Most insects are covered with a thin layer of hydrocarbon molecules as a waterproofing barrier. Embedded in this layer are compounds that the insects use as chemical signals for a wide variety of functions, such as communicating species and sex. In insects such as ants that live in colonies, they also differentiate the different castes (e.g., workers, queens and drones).
But isolating these chemicals and determining their absolute configuration and functions has been a challenge because the chemicals occur in complex mixtures which are hard to separate.
Now a team of entomologists and chemists at the University of California, Riverside has devised a straightforward method for purifying these compounds that could result in new “green” methods of controlling pest species, like ants, by disrupting the organization of their colonies.

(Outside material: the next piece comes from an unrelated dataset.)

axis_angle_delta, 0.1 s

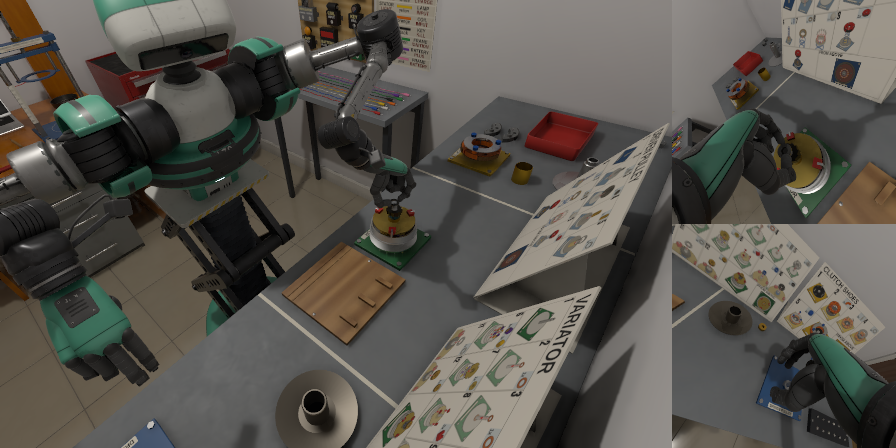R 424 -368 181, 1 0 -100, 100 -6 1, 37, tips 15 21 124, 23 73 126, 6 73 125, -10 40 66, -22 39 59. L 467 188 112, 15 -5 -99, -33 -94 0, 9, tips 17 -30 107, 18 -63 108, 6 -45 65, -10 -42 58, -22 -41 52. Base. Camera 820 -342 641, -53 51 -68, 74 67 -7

The researchers devised a technique that combined known fractionation methods with reverse phase high-performance liquid chromatography — powerful tools in analysis. Specifically, they used their method to isolate 36 pure hydrocarbon molecules from the complex blends of 20 randomly chosen species in nine insect orders, so that these compounds could be conclusively identified, and the effects of the individual chemicals could be tested.
“In so-called social insects that live in large colonies, such as ants and bees, these chemicals have additional functions,” explained Jocelyn G. Millar, a professor of entomology and chemistry, whose lab led the research team. “The queen in these colonies, for example, uses the chemicals to prevent her workers from laying eggs of their own, ensuring that she remains the only reproducing female in the colony.”
The efforts of his research team were complicated by the fact that these chemicals can occur in right-handed (R) or left-handed (known as S, from sinistro, the Latin word for left) forms. Moreover, Millar and his colleagues did not know whether some insects produce the R form and others produce the S, or whether they all produced one form.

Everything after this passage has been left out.